To rectify this shortcoming, Congress should require that the Pentagon and the Department of Energy provide it with a full cost estimate of the remaining life-cycle-costs of the existing triad and estimates (or a range of estimates where necessary) of the full life cycle costs for newly planned systems.

In addition, Congress should mandate that the CBO assess options for budget savings within the current modernization plan. CBO has already done this for the Ohio-class ballistic submarine replacement and Long-Range Strike Bomber programs, noting that delaying these programs could save $24 billion over the next decade alone. CBO should do the same for every planned nuclear modernization program.

Both the House and Senate Armed Services Committees included provisions in their respective versions of the FY 2015 National Defense Authorization Act that would create a special National Sea-Based Deterrence Fund to cover the cost of the Ohio replacement program outside of the Navy budget. A nuclear submarine slush fund would be extremely irresponsible. Congress should also reject attempts by the Navy and Air Force to find additional money outside their own budgets to pay nuclear bills.
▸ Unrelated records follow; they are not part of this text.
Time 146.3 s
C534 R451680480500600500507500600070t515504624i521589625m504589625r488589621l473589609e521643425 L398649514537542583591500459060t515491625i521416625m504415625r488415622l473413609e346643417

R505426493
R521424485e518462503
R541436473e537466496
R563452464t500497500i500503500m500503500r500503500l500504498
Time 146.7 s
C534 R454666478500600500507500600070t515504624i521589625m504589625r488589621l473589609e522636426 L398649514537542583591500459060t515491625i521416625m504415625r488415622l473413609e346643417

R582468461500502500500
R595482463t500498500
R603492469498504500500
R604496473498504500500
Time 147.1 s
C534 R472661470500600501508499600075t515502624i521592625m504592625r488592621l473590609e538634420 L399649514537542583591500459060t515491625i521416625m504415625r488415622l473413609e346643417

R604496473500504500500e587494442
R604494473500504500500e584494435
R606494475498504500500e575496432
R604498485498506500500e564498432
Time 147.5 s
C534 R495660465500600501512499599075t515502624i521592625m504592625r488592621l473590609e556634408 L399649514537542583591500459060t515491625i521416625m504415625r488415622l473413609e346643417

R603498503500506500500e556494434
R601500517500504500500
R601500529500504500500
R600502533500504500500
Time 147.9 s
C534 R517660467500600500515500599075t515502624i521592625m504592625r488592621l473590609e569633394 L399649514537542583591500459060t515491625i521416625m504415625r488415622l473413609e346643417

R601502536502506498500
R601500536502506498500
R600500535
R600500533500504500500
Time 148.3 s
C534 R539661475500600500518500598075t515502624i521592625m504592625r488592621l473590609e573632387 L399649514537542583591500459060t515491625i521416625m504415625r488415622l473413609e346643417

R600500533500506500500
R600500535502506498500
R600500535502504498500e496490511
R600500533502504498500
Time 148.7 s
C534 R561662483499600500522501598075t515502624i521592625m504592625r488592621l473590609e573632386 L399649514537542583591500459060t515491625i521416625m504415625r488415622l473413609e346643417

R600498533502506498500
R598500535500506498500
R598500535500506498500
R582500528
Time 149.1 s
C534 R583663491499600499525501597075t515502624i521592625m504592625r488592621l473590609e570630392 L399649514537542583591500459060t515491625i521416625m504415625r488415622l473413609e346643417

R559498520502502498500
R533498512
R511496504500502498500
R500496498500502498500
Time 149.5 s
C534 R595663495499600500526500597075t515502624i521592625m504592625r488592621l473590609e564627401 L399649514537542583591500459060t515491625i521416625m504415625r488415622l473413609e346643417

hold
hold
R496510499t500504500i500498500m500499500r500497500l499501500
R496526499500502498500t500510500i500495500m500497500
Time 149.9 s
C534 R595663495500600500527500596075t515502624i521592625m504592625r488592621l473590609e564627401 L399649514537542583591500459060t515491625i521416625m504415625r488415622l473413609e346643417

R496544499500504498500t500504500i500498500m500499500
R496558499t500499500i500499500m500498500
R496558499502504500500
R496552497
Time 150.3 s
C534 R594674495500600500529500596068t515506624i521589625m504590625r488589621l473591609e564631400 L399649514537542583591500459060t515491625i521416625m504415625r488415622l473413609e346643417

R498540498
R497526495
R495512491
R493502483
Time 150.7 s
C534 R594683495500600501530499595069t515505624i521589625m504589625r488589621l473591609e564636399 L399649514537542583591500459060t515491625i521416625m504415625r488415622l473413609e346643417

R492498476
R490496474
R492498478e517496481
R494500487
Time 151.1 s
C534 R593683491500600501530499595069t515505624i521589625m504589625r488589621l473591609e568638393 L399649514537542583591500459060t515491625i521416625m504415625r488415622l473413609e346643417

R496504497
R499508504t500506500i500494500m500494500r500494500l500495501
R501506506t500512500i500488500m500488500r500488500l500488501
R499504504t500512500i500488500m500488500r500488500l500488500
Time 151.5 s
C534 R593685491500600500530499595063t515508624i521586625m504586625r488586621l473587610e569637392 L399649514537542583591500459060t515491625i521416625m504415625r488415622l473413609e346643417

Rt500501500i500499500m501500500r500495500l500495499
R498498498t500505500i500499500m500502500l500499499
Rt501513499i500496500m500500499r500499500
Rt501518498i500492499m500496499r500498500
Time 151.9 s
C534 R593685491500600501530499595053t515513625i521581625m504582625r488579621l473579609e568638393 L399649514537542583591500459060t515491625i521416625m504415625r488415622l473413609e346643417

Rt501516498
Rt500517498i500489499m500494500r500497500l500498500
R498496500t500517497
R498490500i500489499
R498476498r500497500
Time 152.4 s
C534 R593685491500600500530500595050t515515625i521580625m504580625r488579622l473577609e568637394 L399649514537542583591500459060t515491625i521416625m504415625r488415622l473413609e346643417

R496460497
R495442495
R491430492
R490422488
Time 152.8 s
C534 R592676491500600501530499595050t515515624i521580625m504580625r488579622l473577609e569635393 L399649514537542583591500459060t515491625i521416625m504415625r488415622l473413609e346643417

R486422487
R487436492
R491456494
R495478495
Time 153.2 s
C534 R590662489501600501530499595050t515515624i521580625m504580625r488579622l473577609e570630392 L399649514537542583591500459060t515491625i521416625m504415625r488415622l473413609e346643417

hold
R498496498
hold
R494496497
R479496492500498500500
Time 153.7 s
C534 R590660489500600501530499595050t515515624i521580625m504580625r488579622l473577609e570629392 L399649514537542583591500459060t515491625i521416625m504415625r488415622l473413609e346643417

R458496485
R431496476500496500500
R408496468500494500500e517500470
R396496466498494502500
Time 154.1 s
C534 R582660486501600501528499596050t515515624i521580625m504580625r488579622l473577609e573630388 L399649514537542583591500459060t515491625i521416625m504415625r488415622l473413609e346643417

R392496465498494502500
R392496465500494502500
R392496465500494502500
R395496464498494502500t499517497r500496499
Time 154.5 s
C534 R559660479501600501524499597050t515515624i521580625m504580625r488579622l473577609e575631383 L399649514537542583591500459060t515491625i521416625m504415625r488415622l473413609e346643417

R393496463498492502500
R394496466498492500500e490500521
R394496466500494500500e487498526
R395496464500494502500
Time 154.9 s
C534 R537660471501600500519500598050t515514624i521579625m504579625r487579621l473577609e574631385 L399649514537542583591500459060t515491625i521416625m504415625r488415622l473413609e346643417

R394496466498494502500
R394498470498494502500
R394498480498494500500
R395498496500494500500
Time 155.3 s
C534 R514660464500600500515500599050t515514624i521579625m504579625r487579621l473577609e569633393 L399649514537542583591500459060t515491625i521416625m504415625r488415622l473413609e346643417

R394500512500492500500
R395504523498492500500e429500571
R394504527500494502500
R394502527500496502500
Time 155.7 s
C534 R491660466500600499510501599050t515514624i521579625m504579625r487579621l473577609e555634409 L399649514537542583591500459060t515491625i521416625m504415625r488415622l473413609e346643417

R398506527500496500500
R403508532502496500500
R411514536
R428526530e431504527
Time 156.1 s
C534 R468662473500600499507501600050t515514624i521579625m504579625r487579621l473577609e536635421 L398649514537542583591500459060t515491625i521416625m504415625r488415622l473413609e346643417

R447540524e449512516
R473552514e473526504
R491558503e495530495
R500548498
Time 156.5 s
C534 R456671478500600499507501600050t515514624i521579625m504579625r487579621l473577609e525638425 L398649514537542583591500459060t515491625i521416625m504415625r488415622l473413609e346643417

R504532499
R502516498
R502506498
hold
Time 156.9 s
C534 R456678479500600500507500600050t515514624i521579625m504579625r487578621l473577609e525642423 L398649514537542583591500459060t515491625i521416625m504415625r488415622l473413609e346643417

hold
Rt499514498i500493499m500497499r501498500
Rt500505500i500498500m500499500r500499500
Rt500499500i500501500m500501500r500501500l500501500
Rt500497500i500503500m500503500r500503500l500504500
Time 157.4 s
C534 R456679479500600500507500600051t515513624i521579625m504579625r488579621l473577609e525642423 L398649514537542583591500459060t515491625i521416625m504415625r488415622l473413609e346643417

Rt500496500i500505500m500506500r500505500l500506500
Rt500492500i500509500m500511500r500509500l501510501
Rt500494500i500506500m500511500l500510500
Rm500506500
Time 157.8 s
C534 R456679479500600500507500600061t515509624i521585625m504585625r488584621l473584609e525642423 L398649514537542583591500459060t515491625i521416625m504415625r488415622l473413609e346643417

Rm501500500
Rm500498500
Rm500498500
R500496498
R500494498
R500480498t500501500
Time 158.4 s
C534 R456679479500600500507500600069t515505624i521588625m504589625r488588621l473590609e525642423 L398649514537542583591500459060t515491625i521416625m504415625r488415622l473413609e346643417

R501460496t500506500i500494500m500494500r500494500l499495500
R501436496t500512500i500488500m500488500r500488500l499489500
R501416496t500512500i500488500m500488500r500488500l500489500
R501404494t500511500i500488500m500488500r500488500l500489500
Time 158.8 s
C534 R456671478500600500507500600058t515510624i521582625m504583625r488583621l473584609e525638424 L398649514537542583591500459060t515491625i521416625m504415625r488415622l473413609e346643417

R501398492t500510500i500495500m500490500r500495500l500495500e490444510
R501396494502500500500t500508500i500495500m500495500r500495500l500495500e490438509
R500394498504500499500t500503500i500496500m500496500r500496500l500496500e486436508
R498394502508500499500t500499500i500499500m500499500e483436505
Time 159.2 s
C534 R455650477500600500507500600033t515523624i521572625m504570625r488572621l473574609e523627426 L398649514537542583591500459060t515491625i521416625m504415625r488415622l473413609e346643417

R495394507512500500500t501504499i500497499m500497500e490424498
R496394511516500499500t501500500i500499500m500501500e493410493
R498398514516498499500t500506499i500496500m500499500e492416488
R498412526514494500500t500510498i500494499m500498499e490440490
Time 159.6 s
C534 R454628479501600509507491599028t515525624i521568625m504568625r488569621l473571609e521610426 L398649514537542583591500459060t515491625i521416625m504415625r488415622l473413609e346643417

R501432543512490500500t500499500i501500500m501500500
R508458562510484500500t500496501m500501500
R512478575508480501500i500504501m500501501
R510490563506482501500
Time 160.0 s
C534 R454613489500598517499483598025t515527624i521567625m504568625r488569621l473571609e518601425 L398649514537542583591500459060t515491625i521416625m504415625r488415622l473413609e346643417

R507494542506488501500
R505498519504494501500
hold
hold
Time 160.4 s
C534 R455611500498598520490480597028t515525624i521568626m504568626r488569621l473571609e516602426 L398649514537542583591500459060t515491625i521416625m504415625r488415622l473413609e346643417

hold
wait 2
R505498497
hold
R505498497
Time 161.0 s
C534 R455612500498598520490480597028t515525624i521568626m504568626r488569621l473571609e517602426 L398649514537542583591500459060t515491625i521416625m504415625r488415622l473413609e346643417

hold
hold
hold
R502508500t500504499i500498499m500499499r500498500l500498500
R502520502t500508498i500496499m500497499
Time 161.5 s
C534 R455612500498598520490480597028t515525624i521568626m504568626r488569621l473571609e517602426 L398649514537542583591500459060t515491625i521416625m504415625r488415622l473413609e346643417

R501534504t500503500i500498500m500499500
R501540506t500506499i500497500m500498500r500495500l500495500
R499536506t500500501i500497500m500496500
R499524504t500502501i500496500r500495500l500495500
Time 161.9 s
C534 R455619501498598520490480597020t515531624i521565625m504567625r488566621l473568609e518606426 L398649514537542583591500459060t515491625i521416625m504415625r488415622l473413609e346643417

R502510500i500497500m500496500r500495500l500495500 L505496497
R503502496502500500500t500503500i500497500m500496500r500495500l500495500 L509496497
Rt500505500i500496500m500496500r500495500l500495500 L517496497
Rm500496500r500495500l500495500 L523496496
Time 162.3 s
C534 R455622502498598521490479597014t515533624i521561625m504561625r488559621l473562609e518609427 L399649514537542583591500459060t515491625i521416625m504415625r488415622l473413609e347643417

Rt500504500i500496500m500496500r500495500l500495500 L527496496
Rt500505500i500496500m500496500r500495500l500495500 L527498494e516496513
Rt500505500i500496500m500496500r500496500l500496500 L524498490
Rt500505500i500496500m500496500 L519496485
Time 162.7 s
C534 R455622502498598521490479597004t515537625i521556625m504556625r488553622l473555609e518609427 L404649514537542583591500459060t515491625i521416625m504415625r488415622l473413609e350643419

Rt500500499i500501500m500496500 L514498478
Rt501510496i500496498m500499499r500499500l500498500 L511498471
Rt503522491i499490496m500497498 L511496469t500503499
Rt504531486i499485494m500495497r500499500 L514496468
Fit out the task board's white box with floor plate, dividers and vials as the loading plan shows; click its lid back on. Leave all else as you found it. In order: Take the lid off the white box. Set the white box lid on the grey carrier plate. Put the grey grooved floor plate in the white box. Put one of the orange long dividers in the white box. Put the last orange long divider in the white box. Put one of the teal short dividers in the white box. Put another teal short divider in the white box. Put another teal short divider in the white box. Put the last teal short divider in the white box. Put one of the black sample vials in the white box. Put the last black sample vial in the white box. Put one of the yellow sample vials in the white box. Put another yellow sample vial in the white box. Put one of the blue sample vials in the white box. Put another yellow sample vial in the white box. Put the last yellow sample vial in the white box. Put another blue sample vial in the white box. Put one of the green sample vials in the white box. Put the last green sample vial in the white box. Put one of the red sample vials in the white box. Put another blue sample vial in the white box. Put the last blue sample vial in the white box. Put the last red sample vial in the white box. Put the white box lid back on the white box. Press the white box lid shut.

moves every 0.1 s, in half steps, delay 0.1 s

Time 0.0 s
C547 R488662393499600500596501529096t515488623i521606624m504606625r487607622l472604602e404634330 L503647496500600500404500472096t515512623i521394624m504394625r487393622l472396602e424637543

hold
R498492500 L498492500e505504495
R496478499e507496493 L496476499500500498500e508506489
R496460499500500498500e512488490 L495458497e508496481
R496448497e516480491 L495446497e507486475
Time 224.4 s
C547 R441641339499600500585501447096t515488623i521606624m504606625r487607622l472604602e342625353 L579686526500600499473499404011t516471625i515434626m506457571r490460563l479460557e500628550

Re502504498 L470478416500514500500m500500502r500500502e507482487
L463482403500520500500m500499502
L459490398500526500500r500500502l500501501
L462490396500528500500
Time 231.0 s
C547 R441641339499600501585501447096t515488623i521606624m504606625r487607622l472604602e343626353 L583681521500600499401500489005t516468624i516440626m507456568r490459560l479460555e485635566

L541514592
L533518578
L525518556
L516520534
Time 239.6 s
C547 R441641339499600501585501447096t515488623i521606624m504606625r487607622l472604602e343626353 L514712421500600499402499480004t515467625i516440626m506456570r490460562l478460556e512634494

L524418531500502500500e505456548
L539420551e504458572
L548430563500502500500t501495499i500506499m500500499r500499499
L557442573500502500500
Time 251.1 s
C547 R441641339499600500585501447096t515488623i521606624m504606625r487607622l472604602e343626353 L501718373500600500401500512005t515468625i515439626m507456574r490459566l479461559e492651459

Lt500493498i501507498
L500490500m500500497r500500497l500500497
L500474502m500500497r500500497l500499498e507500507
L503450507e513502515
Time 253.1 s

Fortunately, House and Senate appropriators have so far not allocated resources for this gambit. The Pentagon faces tough budget choices in a constrained fiscal environment. An end-run around those budget choices by creating an off-budget fund obscures the hard choices that need to be made between nuclear weapons and other defense programs in a time of budget austerity. We must require more accountability.

The current modernization plan is geared towards building nuclear weapons that we don't need and can't afford. It’s time for Congress to insist on a new approach.

Angela Canterbury is the executive director of the Council for a Livable World and Center for Arms Control and Non-Proliferation in Washington, D.C. Kingston Reif is the director of Nuclear Non-Proliferation at the Center for Arms Control and Non-Proliferation.